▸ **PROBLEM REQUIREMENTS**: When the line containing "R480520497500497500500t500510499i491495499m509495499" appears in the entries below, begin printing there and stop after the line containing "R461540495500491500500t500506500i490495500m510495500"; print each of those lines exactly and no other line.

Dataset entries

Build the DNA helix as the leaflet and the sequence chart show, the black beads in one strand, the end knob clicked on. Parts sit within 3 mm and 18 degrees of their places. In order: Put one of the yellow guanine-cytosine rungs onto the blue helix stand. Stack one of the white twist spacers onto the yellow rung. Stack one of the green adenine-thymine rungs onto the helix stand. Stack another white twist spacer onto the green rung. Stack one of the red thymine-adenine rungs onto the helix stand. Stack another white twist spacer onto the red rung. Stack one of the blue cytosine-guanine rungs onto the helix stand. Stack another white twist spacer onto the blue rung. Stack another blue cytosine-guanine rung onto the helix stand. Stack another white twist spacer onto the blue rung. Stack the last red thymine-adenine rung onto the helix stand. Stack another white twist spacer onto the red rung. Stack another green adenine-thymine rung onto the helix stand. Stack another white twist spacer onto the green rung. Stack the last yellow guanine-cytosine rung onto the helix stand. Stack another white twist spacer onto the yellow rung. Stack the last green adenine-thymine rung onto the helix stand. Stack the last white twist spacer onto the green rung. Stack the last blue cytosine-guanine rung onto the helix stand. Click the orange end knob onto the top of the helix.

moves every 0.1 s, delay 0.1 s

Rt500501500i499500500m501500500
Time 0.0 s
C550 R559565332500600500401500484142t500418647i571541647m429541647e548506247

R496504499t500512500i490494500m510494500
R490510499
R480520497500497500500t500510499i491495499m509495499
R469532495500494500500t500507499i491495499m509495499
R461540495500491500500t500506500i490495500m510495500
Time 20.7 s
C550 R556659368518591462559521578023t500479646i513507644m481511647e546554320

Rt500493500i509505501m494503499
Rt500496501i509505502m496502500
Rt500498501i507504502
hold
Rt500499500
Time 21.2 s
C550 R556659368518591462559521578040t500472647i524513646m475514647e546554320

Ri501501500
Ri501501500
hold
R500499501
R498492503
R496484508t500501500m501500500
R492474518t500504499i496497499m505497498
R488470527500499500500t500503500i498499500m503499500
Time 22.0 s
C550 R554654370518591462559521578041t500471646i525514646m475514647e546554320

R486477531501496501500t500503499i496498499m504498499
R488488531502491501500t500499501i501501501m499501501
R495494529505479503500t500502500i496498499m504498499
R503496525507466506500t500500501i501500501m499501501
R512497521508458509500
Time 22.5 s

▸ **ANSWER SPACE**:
R480520497500497500500t500510499i491495499m509495499
R469532495500494500500t500507499i491495499m509495499
R461540495500491500500t500506500i490495500m510495500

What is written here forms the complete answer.